The reason why I am saying that now it's a seasonal one is going to start. If you see the coming season, the coming season normally starts from October to March will be the peak. But unfortunately, this time the festive season was there, monsoon was there. So October was not that great. But now from November onward, everybody has to keep going, otherwise they will be missing the business because now is the peak season. So these are the assumptions we have taken while considering this growth and we are of the view that we should not be wrong in our assessment.
Got it. Plus, destocking has happened. So, in some sense, some restocking might happen too. But so, you reckon 13%-odd volume growth to meet the lower end is distinctly possible. Can you do more? Is it possible that you hit a number for the whole year between 10 and 15% and therefore, could you actually do maybe 16-17% volume growth as well?
Hiranand Savlani: So it is possible, provided restocking takes place in a very aggressive manner. If the price rises to a 10% kind of level, then there is a high probability that the dealer and distributor will be overbought and in that case, we will be able to even hit more than 10% and even 15% also possible. Last year, also, if you see, we guided the street 15% volume growth, and then midway, we revised our guidance to 20% and we completed the year with the 25% kind of growth.

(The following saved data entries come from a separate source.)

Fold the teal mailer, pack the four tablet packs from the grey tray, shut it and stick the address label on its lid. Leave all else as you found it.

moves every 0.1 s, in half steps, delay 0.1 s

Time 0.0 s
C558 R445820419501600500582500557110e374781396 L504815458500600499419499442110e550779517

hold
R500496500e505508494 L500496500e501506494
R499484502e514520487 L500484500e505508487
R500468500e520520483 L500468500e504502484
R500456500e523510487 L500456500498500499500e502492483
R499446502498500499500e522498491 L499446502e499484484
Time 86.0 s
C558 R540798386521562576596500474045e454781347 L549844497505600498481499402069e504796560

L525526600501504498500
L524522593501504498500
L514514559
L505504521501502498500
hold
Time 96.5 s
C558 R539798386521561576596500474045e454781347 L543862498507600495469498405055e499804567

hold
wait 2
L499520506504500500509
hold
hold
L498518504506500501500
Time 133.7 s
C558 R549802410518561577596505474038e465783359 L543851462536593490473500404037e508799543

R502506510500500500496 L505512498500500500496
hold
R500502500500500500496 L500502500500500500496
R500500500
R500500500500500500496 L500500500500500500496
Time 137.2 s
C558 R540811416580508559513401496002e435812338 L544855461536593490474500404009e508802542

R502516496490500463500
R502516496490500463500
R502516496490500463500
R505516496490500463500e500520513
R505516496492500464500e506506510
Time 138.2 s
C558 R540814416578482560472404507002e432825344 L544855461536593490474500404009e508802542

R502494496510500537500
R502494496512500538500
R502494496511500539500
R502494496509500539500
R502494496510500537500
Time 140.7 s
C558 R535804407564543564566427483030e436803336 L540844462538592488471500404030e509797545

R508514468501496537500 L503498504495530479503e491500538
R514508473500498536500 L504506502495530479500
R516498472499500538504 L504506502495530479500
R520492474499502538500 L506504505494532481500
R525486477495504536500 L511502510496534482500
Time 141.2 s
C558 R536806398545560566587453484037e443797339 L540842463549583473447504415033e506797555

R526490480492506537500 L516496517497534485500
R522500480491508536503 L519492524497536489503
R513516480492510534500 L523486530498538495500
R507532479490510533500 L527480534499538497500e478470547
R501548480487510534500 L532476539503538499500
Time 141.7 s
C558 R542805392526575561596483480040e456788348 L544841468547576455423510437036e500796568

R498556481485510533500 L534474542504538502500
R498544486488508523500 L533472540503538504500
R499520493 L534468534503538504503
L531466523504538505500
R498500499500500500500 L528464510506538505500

So if the demand will be there in the system, Astra is not going to be stacked back. We are ready. We have the capacity ready with us. We have infrastructure ready with us. Now, we have a new plant ready. So I think all this is going to definitely help the growth. Only thing is that we are waiting for the things to settle down, and in the last two, three days, we are seeing that the demand has already started picking up.
My final question is on Margins, Mr. Savlani. When do you expect margins to stabilise?
Hiranand Savlani: The best part of this half is that whatever we have guided, we have delivered in the margins. We have communicated that we will build between 16 to 18% kind of range in the coming within we have delivered that. We are close to about 18% so we are on the higher end. Now with the inventory gain and that can come in the second half, there is a probability that it can be even more also. So, on that side, we don't see any problem.
Our India Operation margins, we have guided 14-16% adhesive. We delivered 15-15.5%. So, we are very well within the range. The only little challenge which we have faced is in the Paints and the UK operation. There, I already explained to you that in both the businesses, we have taken the judicious call that we are going to expand the paints business. So that's why we have to take a temporary hit.
But that base is very low, so it's not going to affect the company overall. Similarly, in the UK, once, the queue for this new product launch will be there. Now in the U.S also, our 12 new product launches will be there. There's a high probability that we will be back to the double-digit market in the UK. Right now, minus 2%. So, we are forecasting a double-digit margin next year.
So, I am confident that with all this initiative which management has taken, little delay is there, but we are confident that now everything is done. So hopefully things will start coming up, and our overall margin guidance of 15-16% we are definitely going to deliver, and even today we are able to deliver.